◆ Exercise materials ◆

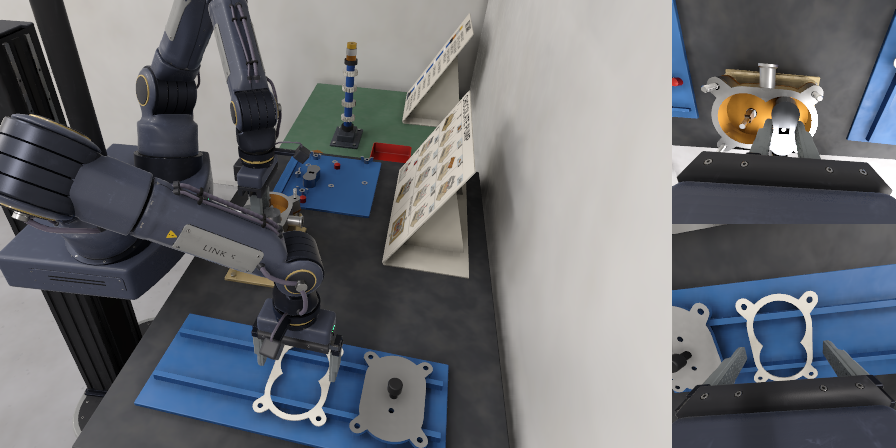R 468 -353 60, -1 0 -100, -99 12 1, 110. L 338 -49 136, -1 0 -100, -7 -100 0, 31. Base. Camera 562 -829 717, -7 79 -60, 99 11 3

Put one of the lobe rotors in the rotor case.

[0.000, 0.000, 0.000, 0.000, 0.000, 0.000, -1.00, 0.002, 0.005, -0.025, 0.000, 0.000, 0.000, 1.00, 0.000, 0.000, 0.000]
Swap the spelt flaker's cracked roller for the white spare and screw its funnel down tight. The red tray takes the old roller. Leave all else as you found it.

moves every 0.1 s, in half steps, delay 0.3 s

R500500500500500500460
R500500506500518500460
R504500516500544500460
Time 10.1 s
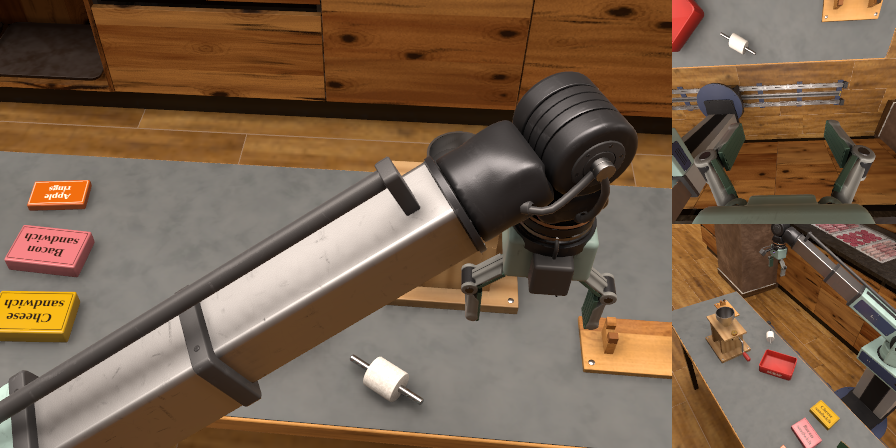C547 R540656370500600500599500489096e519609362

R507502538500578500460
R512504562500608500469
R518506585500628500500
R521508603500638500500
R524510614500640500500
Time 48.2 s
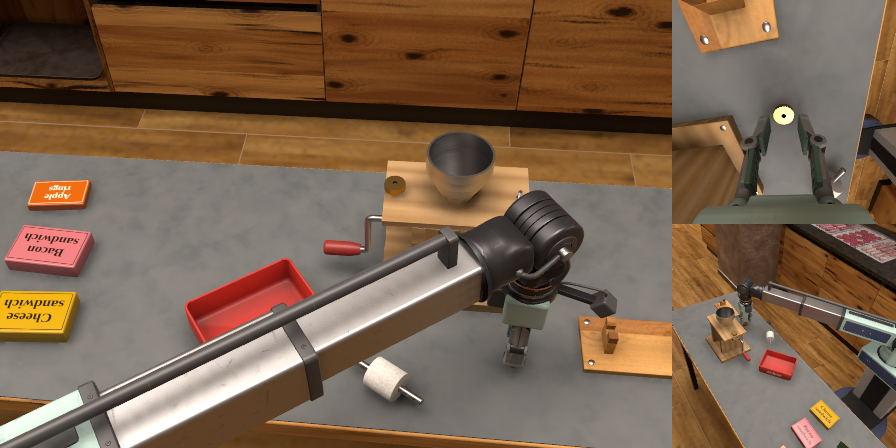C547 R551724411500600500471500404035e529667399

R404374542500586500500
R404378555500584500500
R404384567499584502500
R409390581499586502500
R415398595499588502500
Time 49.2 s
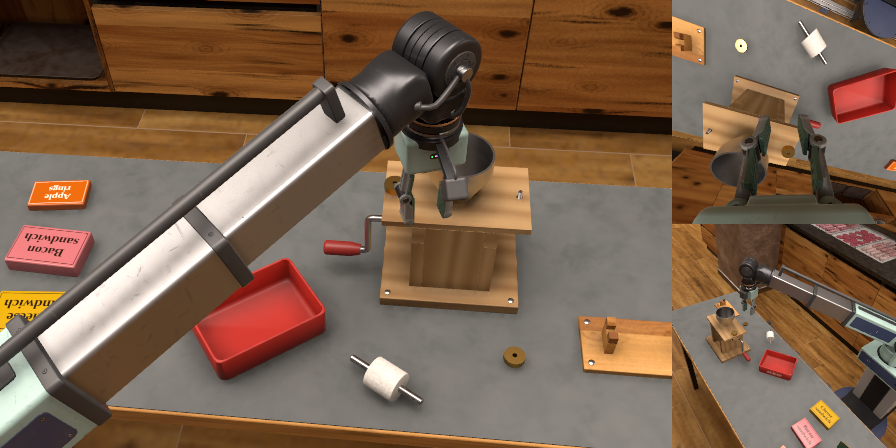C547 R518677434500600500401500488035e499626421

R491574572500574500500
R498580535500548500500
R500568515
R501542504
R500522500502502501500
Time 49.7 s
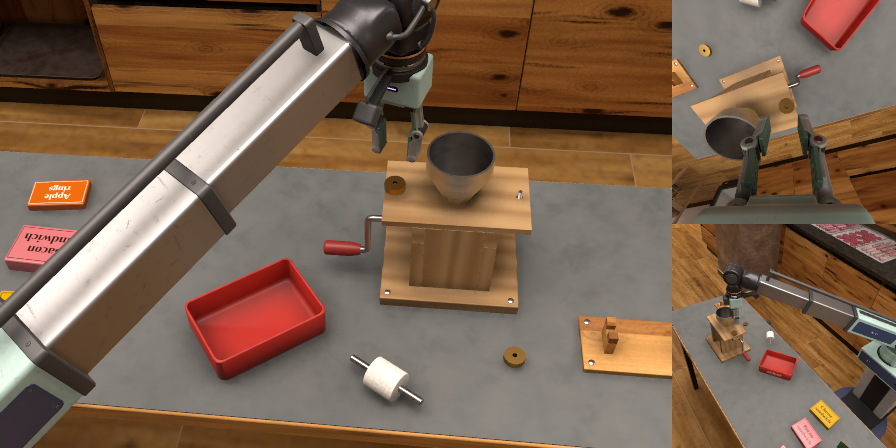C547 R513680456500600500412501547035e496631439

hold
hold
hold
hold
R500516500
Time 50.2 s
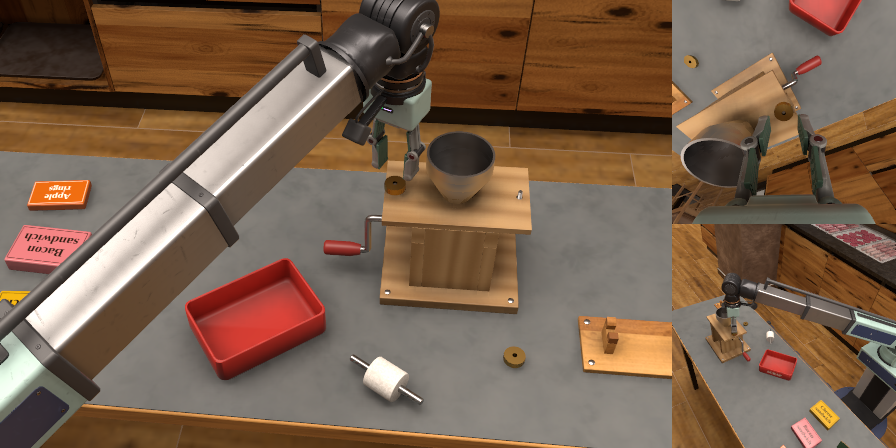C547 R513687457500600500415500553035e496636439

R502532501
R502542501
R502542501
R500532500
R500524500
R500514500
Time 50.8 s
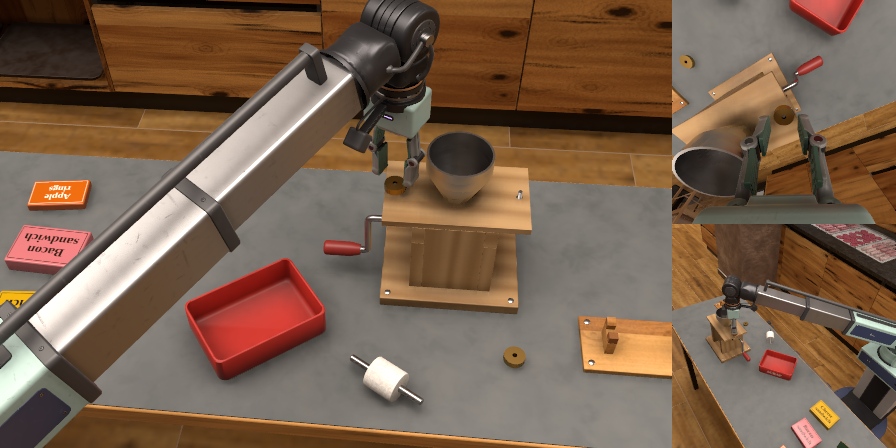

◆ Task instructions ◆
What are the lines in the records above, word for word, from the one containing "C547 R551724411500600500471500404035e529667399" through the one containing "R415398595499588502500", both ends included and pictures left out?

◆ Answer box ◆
C547 R551724411500600500471500404035e529667399

R404374542500586500500
R404378555500584500500
R404384567499584502500
R409390581499586502500
R415398595499588502500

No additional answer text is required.